The Emergency


My day started out pretty great. After 9 hours of needed sleep, I woke up mostly refreshed. Whatever that thing that was subconsciously stressing me seemed only to be a memory.

Cracking my hands, stopping off at my coffee shop on time, weaving my way through morning traffic, I was at my desk a good 30 minutes early. I had this! I’d breeze through the looming documentation even though I’d be making an effort to concentrate.

I popped open my iPad. I was going to need that playlist to get me through the next few hours. Thank you Chloé.

All settled, earbuds in, playlist on when I noticed out of the corner of my eye a pop-up notification on my iPad.

Hmmm…a family group update. And like the distracted person I can sometimes be I reached over to see what the latest update was all about.

And what was it all about!

It was about my nephew sporting a newly, shaved to the skin, Aang-The-Airbender look! What! So cute. But why.

“Oh dear …. we found lice this am!”

This wouldn’t normally get any thoughts racing through my mind. He lives pretty far away, BUT we did spend the holidays together ….. and there is that possibility a little undetected nymph hopped from his head to ….. all of our heads ….

Now I have a very informed sister who lives close to me. She is informed about most topics. Not just slightly informed, she is FULLY informed. If ever I need to be informed she’s the person I call. I don’t Google, I call her. I love her for that (and other reasons too) but she is super good at calming me down, giving me tips and tricks and basically calling me off from the ledge. I won’t lie, sometimes she will inform me when I am nowhere near the ledge and then I walk over to it and peer over – just to make sure I don’t want to fall over the ledge – basically she keeps me in line.

So I call her. No answer on her cell phone. No answer on her home phone

Argh. She’s probably dealing with this potential lice situation with her girls. I better do the same thing!

I quickly Google “Lice Removal”. I scan the listings and find one with a positive review and call their office. I need someone quickly. The office who can see me ASAP is close to my house. I pick their first available time, 1 hour from the time I’d called, I didn’t have much time so I composed a note to my absent boss and project manager.

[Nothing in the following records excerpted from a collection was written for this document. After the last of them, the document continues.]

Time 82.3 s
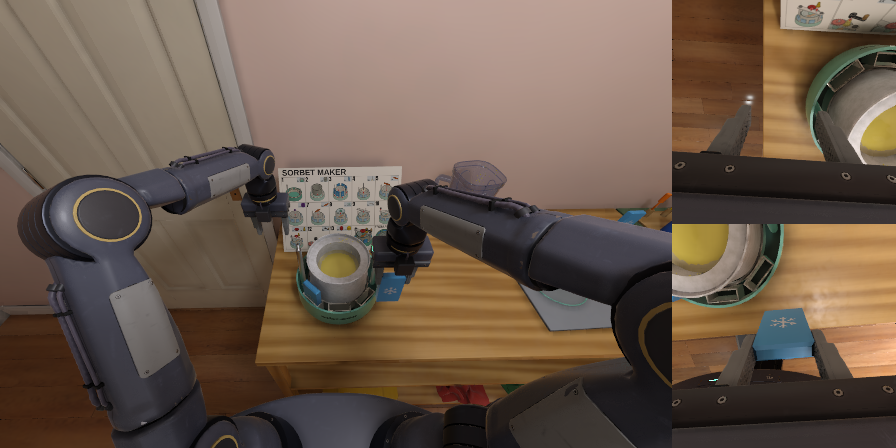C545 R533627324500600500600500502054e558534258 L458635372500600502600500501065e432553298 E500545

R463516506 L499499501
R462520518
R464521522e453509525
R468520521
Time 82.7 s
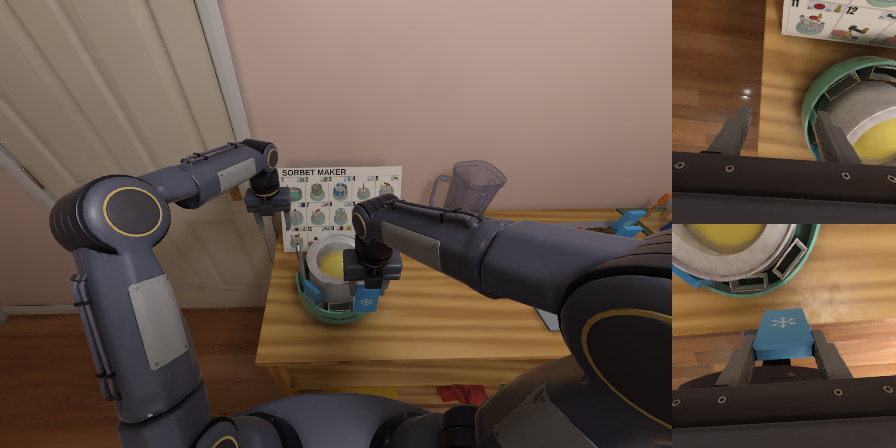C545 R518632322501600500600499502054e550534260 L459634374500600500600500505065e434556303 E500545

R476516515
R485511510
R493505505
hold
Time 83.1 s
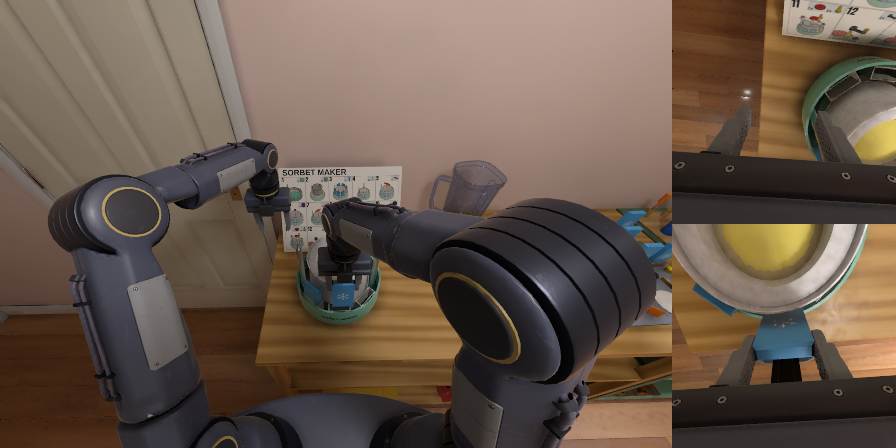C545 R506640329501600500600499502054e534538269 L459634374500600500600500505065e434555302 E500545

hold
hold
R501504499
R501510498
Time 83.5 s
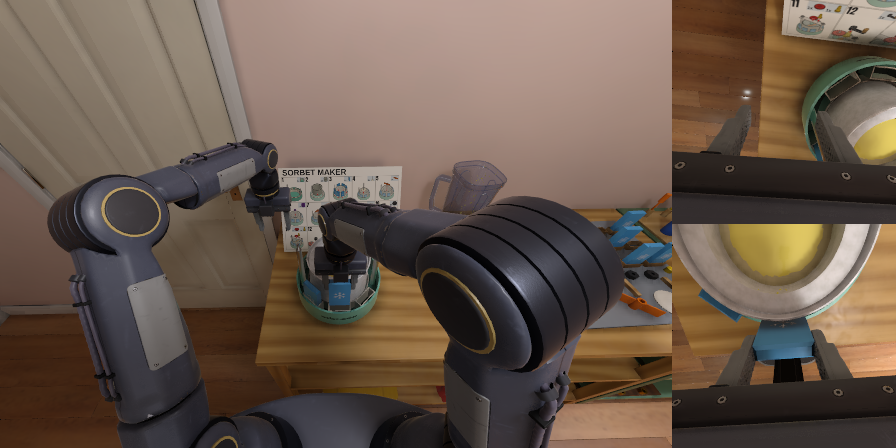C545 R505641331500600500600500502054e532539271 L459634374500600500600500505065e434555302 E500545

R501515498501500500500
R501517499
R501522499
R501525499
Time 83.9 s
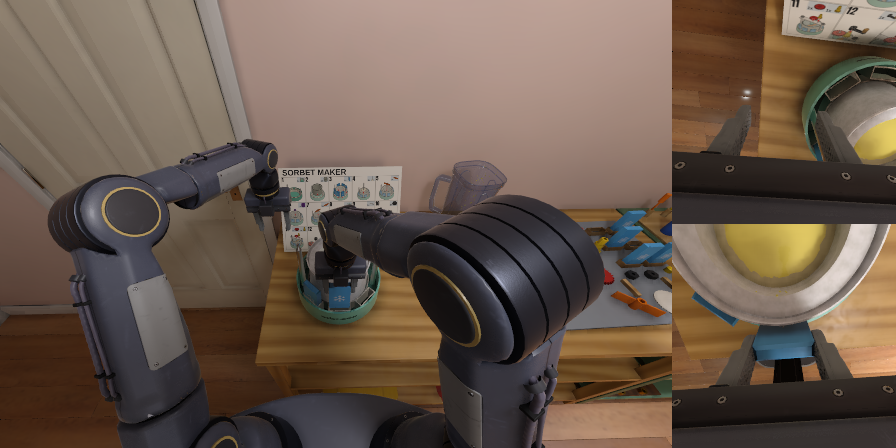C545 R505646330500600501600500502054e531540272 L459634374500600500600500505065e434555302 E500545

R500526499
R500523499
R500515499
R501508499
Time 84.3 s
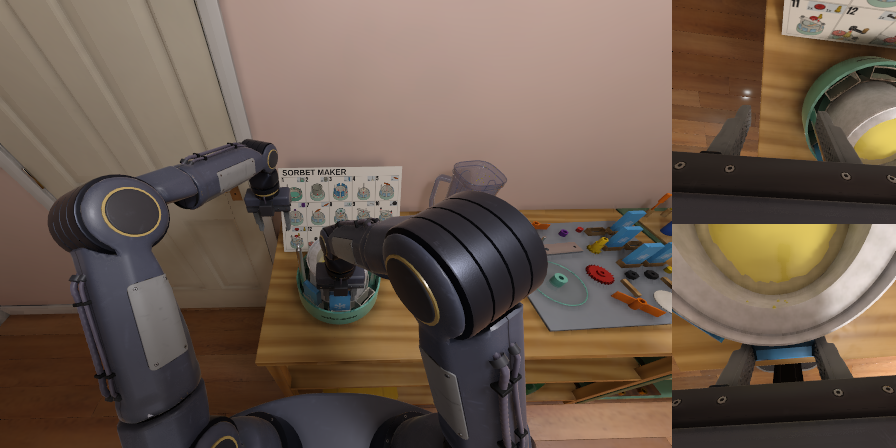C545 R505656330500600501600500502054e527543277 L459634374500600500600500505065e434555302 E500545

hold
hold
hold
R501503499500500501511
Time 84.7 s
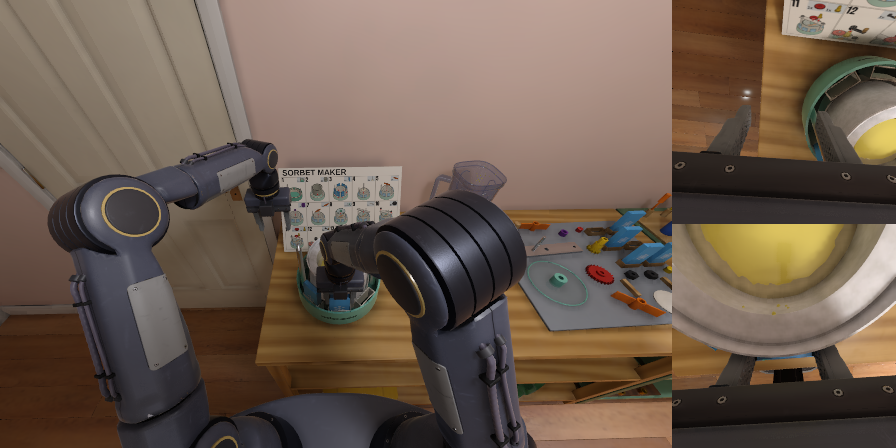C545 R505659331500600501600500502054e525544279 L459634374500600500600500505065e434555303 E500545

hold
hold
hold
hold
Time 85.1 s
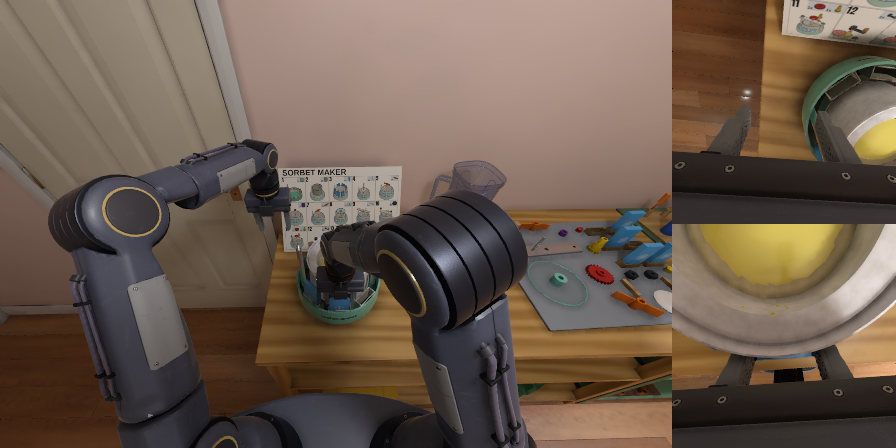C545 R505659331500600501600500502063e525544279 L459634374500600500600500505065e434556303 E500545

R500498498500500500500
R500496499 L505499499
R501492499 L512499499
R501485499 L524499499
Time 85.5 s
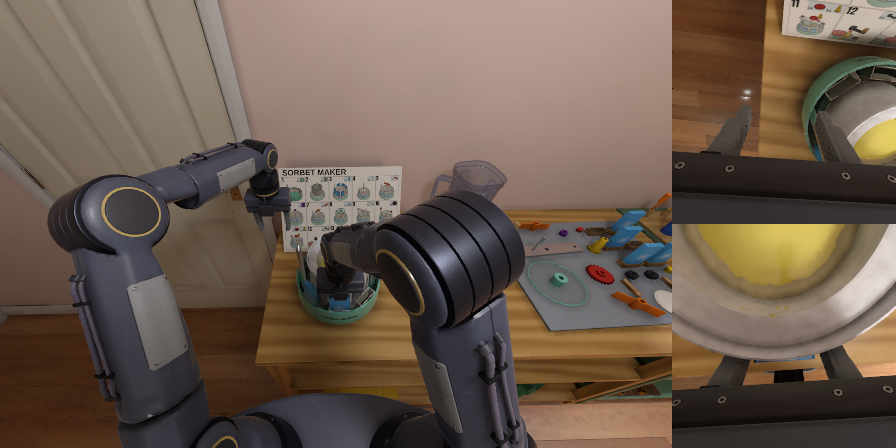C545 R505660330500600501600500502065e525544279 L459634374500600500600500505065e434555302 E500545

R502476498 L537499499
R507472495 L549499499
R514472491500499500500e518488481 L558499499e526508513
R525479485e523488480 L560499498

“Dear Boss, I have an emergency appointment and will be leaving the office for the day. I expect to be back online by 1pm. This will not hinder our deadline for next week as I will be sure to make up the time. Best Regards”

I pack up my things and tear out of the office, scratching my head, feeling my hair moving on it’s own. I can hardly hold the steering wheel for fear that I have bugs crawling all over my head!

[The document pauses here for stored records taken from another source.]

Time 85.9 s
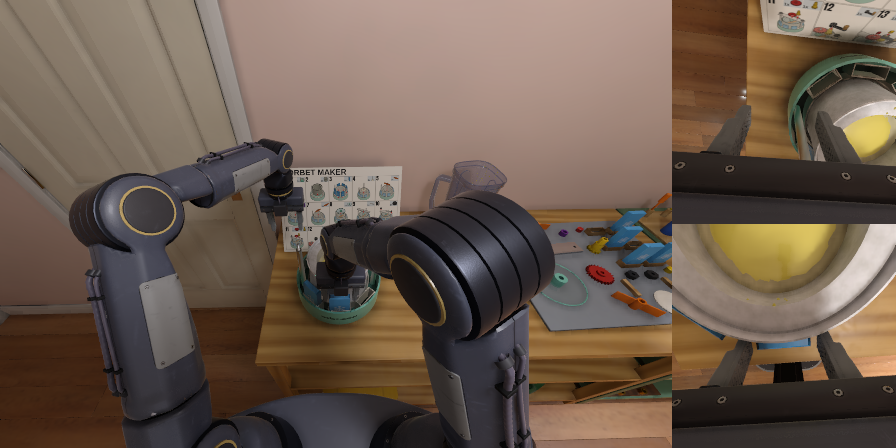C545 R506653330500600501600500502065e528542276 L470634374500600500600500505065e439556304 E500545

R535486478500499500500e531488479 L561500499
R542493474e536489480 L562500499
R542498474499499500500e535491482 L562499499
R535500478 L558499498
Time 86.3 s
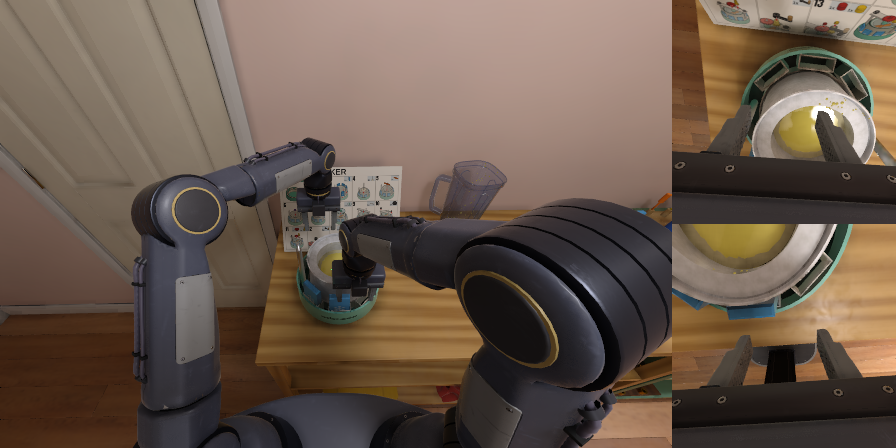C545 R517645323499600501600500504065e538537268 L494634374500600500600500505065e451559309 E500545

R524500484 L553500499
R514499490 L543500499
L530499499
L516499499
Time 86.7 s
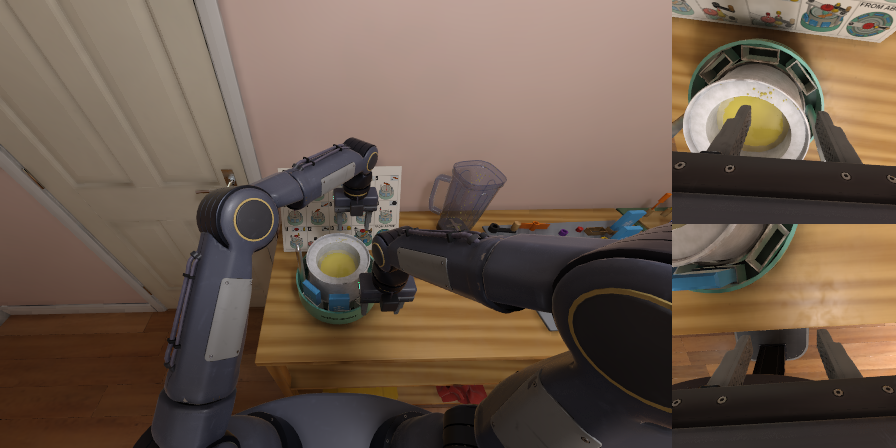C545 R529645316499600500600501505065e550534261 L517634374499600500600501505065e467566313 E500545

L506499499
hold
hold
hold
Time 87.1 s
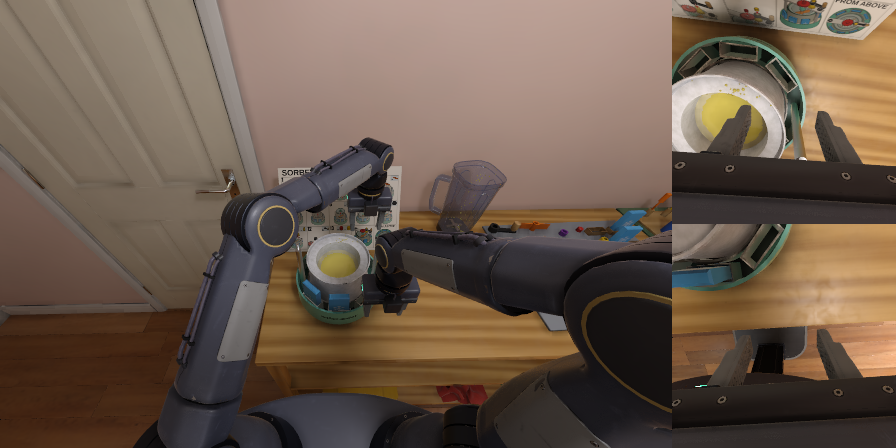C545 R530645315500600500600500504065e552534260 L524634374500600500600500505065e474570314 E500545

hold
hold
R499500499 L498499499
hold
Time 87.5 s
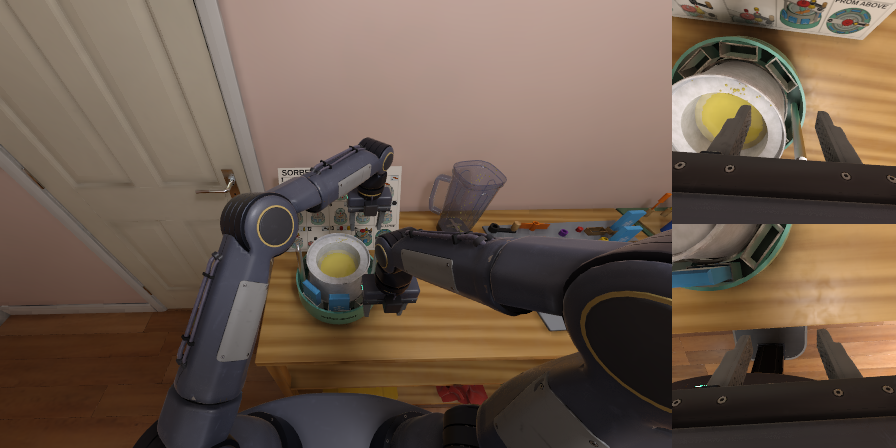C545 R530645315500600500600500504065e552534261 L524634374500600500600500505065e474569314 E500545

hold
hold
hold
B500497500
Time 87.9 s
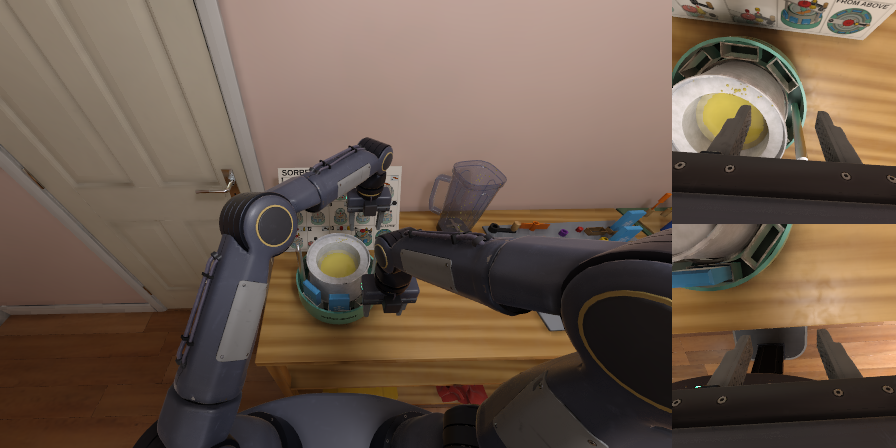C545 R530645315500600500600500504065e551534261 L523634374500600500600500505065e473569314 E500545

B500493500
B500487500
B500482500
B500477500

10 minutes away from my appointment, my sister calls me back.

“Sorry don, I didn’t hear your call. I was busy putting away laundry.”

“Just putting away laundry?” I ask, probing, isn’t she worried about a potential lice infestation in her children’s beautiful long hair?!

“What are you up to,” she asks calmly, nothing doing!

What! What am I doing?! I am doing what she is doing?! No? I panic slightly and reply as calmly as I can muster, “I am going to a clinic to have my head checked for lice.”

“Huh, now?” She responds all blasé.

I feel my blood pressure rising, “Ya, aren’t YOU worried about lice?”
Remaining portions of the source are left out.